La Stampa, 13 marzo 2015
Siria, un paese distrutto in quattro anni. 11,2 milioni di profughi, centinaia di miliaia di vittime e la gente continua a morire di fame: «Non ci sono più cani, gatti o topi da mangiare, e i bambini vanno a cercare fili d’erba per cibare le famiglie»
La guerra civile siriana entra nel suo quinto anno aggravata da un 2014 che si è rivelato il periodo più sanguinoso e devastante per la popolazione: ad attestarlo è il rapporto «Failing Syria» redatto da 21 organizzazioni umanitarie per accusare il Consiglio di Sicurezza dell’Onu di «mancare agli impegni presi» per soccorrere i civili.
Le cifre contenute nel rapporto, basato su una documentazione minuziosa di quanto avvenuto lo scorso anno, parlano da sole. Le vittime sono state 76 mila ovvero il bilancio annuale più alto registrato da quando, il 15 marzo 2011, cominciò la rivolta popolare contro il regime di Bashar al Assad. Il totale delle vittime registrato da allora è di 220mila che sono solo la punta dell’iceberg della «maggiore crisi umanitaria degli ultimi 20 anni» segnata da 11,2 milioni di profughi – fra coloro che hanno lasciato il Paese e chi continua a spostarsi all’interno – e in particolare «4,8 milioni di persone che risiedono in aree difficili da raggiungere».
Brilla solo il porto di Tartus
È qui che l’allarme delle ong umanitarie – da Oxfam e Save the Children – si fa più intenso perché denuncia il rischio che queste persone muoiano di sete, fame, freddo in zone assediate dai combattimenti in stallo fra le opposte fazioni. «Nell’area del fiume Yarmuk dove si trovano i campi palestinesi – ci spiega una fonte della Croce Rossa Internazionale – non ci sono più cani, gatti o topi da mangiare, e i bambini vanno a cercare fili d’erba per cibare le famiglie». Un’apocalisse che vede 5,6 milioni di bambini bisognosi di qualsiasi tipo di aiuto, 1,6 milioni di alunni impossibilitati a frequentare qualsiasi tipo di scuola e un impatto sulla popolazione che si misura nella «diminuzione della vita media di 20 anni».
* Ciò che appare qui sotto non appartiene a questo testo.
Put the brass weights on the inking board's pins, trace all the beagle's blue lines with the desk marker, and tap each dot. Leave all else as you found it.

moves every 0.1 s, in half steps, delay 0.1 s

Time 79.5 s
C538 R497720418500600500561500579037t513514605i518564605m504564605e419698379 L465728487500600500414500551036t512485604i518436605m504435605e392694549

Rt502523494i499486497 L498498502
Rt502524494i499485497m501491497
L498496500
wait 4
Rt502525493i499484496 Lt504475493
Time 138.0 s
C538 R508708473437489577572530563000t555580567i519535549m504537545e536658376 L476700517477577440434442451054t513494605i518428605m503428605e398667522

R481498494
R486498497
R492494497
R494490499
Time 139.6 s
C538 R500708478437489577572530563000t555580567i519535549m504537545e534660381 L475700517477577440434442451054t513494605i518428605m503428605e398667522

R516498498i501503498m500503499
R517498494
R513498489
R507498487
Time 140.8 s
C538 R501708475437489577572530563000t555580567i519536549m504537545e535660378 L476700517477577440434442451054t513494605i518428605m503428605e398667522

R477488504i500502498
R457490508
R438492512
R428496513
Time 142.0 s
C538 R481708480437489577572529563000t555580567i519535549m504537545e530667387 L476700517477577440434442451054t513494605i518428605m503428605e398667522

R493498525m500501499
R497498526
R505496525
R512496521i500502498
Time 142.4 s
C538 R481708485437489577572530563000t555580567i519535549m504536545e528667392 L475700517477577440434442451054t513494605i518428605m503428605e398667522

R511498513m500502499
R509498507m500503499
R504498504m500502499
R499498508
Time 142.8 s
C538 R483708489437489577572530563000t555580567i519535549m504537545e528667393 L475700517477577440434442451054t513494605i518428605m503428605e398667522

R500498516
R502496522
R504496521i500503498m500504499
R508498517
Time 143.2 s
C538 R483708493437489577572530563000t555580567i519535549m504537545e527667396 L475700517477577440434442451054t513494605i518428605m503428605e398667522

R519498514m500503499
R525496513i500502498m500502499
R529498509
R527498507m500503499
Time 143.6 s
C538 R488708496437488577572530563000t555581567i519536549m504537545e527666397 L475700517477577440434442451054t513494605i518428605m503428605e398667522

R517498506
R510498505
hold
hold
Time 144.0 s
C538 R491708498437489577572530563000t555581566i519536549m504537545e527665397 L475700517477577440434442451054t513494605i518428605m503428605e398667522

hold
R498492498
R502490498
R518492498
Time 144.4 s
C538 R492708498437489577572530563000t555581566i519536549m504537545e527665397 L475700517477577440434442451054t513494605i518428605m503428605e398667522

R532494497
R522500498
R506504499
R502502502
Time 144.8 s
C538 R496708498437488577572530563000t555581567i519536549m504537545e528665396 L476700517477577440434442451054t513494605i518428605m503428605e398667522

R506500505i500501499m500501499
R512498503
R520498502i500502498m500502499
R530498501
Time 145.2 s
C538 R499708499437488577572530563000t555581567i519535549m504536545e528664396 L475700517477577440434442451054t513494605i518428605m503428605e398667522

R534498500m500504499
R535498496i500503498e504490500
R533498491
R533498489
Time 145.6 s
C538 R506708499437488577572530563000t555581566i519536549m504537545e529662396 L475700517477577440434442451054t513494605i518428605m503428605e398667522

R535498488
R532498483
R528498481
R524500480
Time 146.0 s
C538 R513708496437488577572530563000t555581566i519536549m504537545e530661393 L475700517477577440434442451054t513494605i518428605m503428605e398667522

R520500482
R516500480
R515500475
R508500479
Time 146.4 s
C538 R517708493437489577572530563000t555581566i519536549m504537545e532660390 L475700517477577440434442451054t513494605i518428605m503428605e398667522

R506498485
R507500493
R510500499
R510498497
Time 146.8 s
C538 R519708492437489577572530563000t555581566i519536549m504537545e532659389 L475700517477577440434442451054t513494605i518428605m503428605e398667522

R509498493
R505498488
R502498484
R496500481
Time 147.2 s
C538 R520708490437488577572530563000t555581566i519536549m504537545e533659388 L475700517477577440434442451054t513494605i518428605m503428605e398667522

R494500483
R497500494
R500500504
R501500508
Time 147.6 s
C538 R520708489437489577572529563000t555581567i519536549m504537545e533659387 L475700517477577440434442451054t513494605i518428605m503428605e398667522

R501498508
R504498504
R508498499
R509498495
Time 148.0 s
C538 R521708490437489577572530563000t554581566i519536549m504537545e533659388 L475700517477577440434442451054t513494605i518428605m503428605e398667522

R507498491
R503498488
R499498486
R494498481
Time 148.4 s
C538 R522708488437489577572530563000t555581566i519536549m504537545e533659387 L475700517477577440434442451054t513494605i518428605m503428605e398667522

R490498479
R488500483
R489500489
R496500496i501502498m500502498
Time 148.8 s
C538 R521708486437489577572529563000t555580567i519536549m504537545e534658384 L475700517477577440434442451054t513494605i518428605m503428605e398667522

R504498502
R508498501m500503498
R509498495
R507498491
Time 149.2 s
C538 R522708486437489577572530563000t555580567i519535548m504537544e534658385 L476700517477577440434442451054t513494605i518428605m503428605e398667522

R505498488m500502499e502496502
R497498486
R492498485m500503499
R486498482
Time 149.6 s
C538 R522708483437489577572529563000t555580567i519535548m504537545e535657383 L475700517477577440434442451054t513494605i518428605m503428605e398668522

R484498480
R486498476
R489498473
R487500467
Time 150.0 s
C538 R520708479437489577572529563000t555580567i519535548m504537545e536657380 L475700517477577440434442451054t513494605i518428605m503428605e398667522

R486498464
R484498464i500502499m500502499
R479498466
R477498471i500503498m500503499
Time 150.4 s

Fra le immagini incluse in «Failing Syria» per descrivere l’impatto della guerra civile ci sono le fotografie notturne del Paese scattate dai satelliti: paragonando quelle del 2011 alle più recenti ci si accorge della pressoché totale scomparsa delle luci, anche nella capitale Damasco ma con l’eccezione di Tartus, il porto sul Mediterraneo dove attraccano le navi della flotta del Cremlino.
In alcune pagine, il rapporto affronta le pesanti conseguenze per l’Europa di questa crisi umanitaria, sottolineando come i siriani «a migliaia sono saliti sui barconi dei clandestini diretti verso Grecia e Italia» nello scorso anno e tale fiume umano è destinato ad «aumentare nel 2015». Il rimprovero al Consiglio di Sicurezza dell’Onu è «aver mancato all’impegno preso in tre diverse risoluzioni di proteggere i civili» afferma Jan Egeland, segretario generale del Consiglio norvegese sui Rifugiati che ha partecipato alla redazione del documento.
I civili abbandonati
«Tutte le parti impegnate nella guerra civile agiscono con impunità contro i civili perchè nessuno li protegge» aggiunge Vincent Cochetel, direttore europeo dell’Alto Commissariato Onu per i Rifugiati, sottolineando come «quando le grandi potenze hanno deciso di agire in Siria sono riuscite a farlo, come nel caso dello smantellamento delle armi chimiche di Assad e della consegna di derrate alimentari in zone specifiche» ma sulla protezione dei civili «questa volontà ancora manca» con il risultato di aver precipitato l’80 per cento della popolazione sotto il livello di povertà, esponendola a eccidi, epidemie e sofferenze di dimensioni bibliche. «Ciò che più ci preoccupa – conclude Nigel Timmins, vicedirettore di Oxfam in Gran Bretagna – è che la catastrofe rischia oramai di essere accettata da una comunità internazionale che, dopo averla consentita, ora tende a voltare lo sguardo dall’altra parte davanti agli orrori quotidiani che continuano a moltiplicarsi».